When I look at this question, I don't know exactly what the steps are and what the proof looks like. I know it will involve some angle rules, but which ones and in which order, I don't know. It would be completely stupid to sit there looking at the question for fifteen minutes trying to work out exactly what I need to do before starting my answer. The sensible thing to do would be to write down something you do know. For example, you know that OQ and OR are both radii and hence equal in length. After that, you might be a bit stuck, so you start trying things. Eventually, you might realise that drawing in the line PO would be helpful. At this point, you still don't know how you're going to complete the proof. You give some angles some letters, so that you can write some relationships more easily. You could let PQO=x, and therefore QPO=x too. Let ORP = y, so OPR =y. Then you might decide to work out QOP and ROP, not because you know that it's going to help, but because you know how to do it so you may as well. QOP= 180-2x, ROP = 180-2y. Then you work out QOR, because, well, it's there. QOR = 360-(180-2x)-(180-2y) = 2x+2y. Then you realise that QPR= x+y which means that you have proved it. Then you do a happy dance and probably write your maths teacher a note like "circle theorems is bae" (yes one of my students actually wrote that).

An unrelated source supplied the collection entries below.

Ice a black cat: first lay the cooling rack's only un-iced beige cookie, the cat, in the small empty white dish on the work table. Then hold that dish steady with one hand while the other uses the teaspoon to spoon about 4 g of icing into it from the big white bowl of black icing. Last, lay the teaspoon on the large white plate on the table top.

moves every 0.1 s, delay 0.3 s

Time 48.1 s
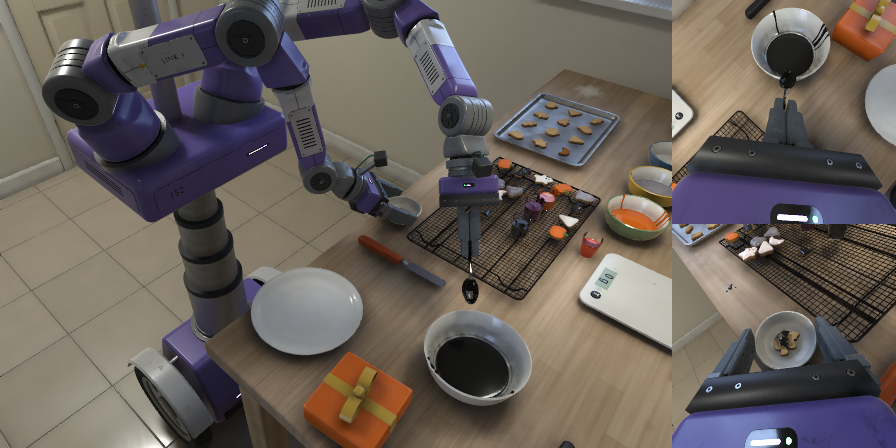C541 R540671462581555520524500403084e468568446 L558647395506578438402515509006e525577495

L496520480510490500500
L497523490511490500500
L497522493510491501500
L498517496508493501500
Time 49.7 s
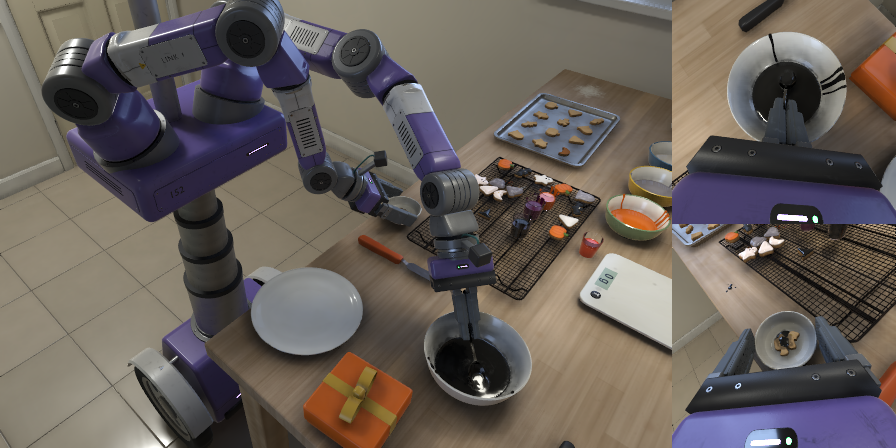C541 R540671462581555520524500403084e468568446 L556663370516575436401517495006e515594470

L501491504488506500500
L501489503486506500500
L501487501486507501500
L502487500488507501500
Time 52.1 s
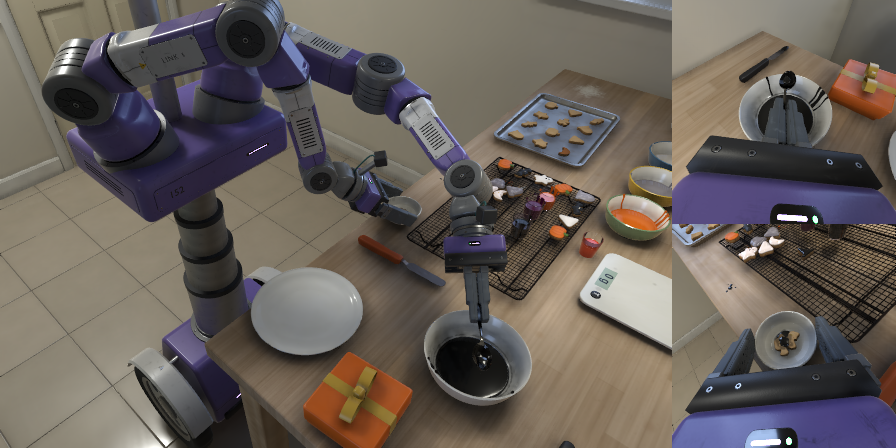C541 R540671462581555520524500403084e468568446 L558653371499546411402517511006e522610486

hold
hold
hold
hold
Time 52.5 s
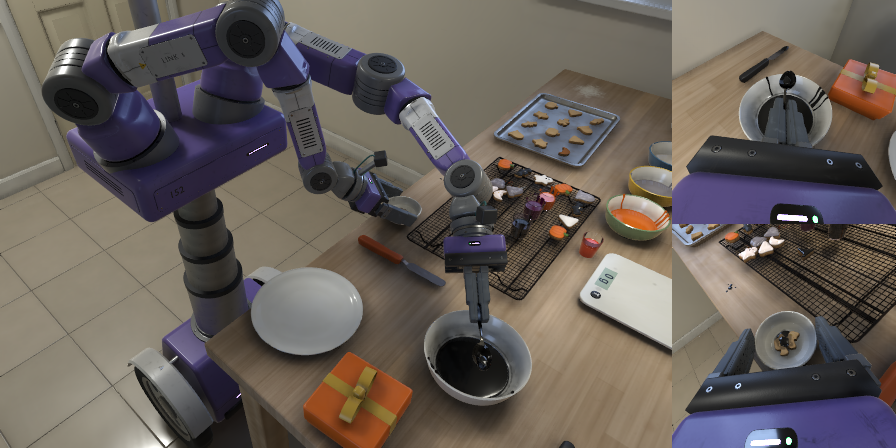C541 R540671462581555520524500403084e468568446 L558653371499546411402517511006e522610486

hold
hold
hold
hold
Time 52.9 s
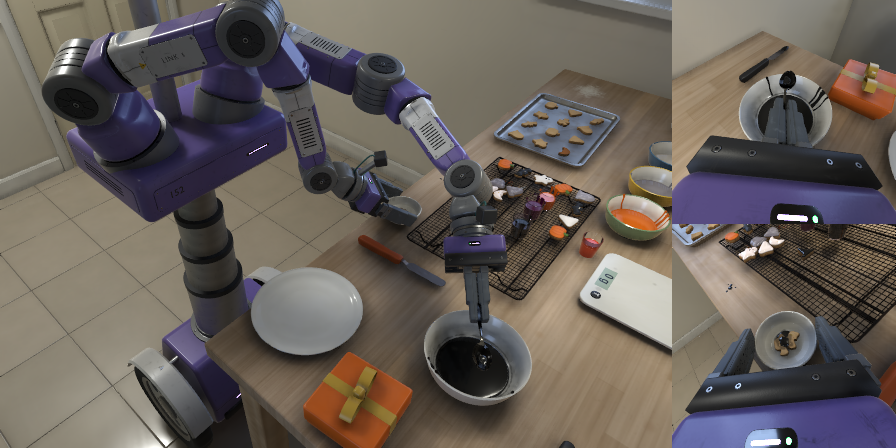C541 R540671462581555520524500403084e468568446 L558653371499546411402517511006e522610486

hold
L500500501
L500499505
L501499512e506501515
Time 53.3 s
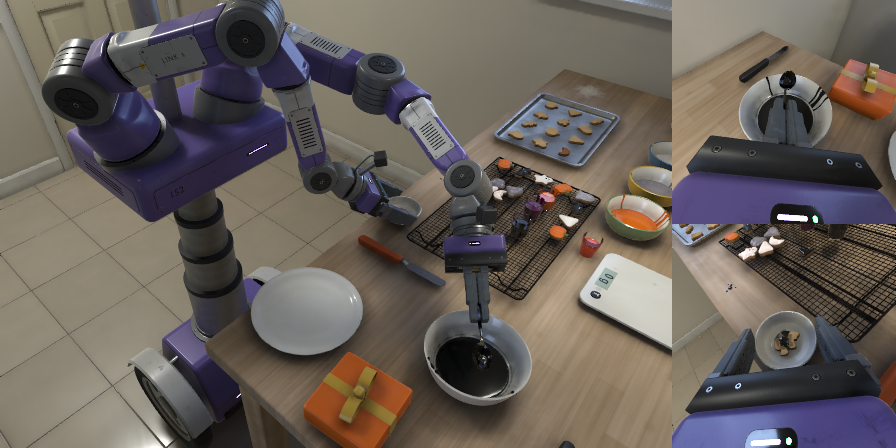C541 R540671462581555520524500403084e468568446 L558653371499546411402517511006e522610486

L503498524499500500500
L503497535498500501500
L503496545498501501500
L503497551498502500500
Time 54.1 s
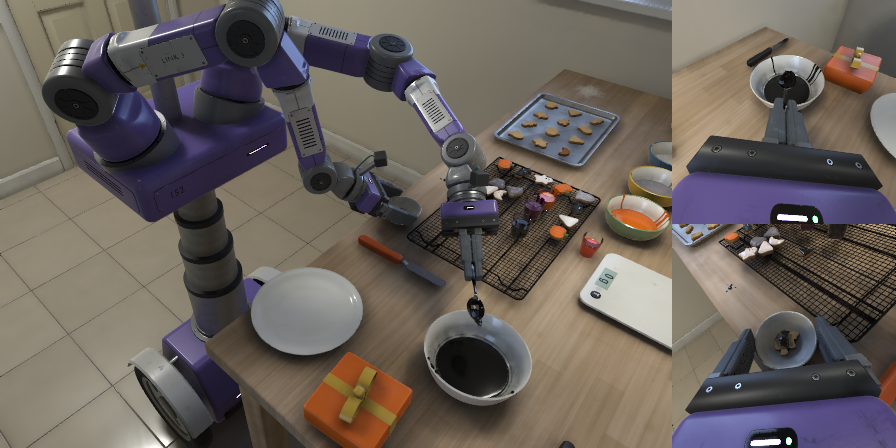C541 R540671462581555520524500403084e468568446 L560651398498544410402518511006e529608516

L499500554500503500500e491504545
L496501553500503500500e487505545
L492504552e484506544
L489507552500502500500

At no point during this proof had you worked out what you needed to do to answer the question. You tried some stuff, and some stuff led to other stuff, and eventually the problem was solved. This is how maths problems should be solved. If you know exactly how to answer the question before you start answering it, it's probably not a very interesting question.

I'm wondering whether the creator of this exam question intended for the students to know what they have to do before answering it. That would mean they were expecting students to have memorised by heart proofs to all of the circle theorems. What a depressing thought that is. How is regurgitating a bunch of proofs a sign of good mathematical thinking?

My head of department has a speech he likes to give students on this topic. (Actually, he has lots of speeches he likes to give, as his (and my) students know all too well). He says that it's like untangling your earphones. Earphones, as we know, automatically tangle themselves as soon as you stop using them. And when you want to use them, you have to spend a good five minutes untangling them. When you do this, do you look at the ball of entwined wires in your hand and think, "right, first I'll move that bit under that bit, then I'll pull this end through there, then I'll twist that bit round..."? Of course you don't, that would be silly. Instead, you get stuck in trying to untangle them. You pull bits and you twist bits and you play around with it. And eventually, no matter how bad the tangling was, you always succeed in getting them straightened out. This is exactly how you should tackle a maths problem.

So my advice would be to ignore the advice on the front of the exam paper. Well, except the bit that says "read each question carefully". Oh and also the bit that says "You are reminded of the need for clear presentation in your answers" (which several of my students definitely ignored).